Bu birikimleri düdüklü tencere içinde biriken gaza benzetebiliriz. Çocukken ya da gençlik döneminde tatmin edilmeyen arzular, haza dönüşemez ve tatmin edilmedikçe bireyin içinde sıkışmaya başlar. Bu sıkışma er ya da geç hayatın bir döneminde risk alma davranışları, çeşitli bağımlılıklar ve farklı nesneler üzerinden tatmin edilir. Bu da düdüklü tencerenin üzerindeki küçük düğmeyi kaldırdığımızda basınçla çıkan gazdır.
Genel anlamda bakacak olursak, bireyin haz ihtiyacı evrimsel bir süreçtir ve bu bize öğretilmez. Nasıl bir bebek acıkınca ağlıyorsa ve doyduğunda susuyorsa ve bunu bebeğe hiç kimse öğretmeden bebek bu süreci evrimsel olarak tamamlıyorsa; aynı şekilde bizler de hayatımız boyunca bunu ararız.
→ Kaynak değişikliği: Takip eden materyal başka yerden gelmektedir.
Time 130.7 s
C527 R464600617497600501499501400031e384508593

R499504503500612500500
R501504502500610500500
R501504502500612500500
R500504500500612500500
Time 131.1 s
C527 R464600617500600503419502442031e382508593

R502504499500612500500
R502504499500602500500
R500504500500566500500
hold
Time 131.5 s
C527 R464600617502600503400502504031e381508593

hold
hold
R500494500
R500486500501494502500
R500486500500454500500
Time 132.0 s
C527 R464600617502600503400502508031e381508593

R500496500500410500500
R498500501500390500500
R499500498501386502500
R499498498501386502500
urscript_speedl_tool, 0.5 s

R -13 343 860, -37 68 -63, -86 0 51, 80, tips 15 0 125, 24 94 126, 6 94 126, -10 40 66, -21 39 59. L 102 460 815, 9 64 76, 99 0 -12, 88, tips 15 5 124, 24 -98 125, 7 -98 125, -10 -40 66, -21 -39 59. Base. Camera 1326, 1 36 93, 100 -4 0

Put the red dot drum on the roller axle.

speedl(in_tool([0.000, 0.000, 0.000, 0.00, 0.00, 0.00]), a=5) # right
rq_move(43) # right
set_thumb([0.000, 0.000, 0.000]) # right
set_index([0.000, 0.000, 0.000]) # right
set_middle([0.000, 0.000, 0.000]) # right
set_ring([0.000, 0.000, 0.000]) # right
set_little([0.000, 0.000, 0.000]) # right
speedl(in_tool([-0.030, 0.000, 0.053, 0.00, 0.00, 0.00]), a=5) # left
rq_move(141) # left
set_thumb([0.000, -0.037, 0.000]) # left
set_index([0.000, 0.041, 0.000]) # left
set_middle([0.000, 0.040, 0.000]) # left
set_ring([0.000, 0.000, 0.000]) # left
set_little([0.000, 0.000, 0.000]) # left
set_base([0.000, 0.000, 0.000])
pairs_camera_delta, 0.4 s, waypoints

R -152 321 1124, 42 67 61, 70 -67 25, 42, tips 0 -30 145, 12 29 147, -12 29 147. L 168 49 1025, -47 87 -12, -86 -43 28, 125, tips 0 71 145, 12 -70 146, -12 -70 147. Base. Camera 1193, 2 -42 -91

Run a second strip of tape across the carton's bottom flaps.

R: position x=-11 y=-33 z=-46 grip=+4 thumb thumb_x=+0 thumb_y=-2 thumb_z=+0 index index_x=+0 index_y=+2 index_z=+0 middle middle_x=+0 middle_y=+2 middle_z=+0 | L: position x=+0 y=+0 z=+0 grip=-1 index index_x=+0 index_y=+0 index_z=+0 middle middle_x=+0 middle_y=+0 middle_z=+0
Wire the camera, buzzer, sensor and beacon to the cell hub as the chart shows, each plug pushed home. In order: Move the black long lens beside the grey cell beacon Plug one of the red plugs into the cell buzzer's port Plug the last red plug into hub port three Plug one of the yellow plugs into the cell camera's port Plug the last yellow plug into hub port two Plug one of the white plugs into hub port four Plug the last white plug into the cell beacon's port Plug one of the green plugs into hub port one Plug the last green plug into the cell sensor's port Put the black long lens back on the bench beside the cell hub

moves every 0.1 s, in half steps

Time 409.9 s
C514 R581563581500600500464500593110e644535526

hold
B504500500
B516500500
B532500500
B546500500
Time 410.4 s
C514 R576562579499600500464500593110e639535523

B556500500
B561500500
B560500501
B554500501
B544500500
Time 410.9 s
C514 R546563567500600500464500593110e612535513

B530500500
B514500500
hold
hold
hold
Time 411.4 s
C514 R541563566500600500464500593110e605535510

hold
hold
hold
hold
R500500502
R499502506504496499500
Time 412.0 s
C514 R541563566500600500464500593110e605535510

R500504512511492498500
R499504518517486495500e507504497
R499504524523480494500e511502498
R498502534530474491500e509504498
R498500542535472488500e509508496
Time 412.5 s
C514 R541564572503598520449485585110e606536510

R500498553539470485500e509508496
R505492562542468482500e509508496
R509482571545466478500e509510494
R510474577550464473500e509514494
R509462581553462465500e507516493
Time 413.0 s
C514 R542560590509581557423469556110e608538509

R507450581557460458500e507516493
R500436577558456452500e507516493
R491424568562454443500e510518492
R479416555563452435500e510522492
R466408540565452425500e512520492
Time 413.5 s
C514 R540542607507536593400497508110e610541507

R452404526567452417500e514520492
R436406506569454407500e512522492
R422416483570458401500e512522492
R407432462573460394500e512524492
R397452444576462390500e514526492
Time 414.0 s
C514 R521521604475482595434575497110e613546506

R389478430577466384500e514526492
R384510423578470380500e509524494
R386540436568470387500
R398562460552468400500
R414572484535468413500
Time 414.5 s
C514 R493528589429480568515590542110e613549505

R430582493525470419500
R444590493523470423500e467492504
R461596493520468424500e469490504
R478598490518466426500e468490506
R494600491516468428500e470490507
Hazlarımız, isteklerimiz görülmedikçe, karşılanmadıkça huzursuz oluruz ve bunu çeşitli yollarla telafi etmeye çalışırız. İşte birçok şeyi bağımlılık noktasında yapmamız, bazı şeylere çok tutku duymamız, kötü alışkanlıklarımız, risk alma davranışlarımız; bazı noktada yemek, uyku gibi temel yaşam olaylarındaki düzensizlik ve bozulmalarımız büyük ölçüde eksik olduğumuz tarafları telafi etme mücadelemizdir.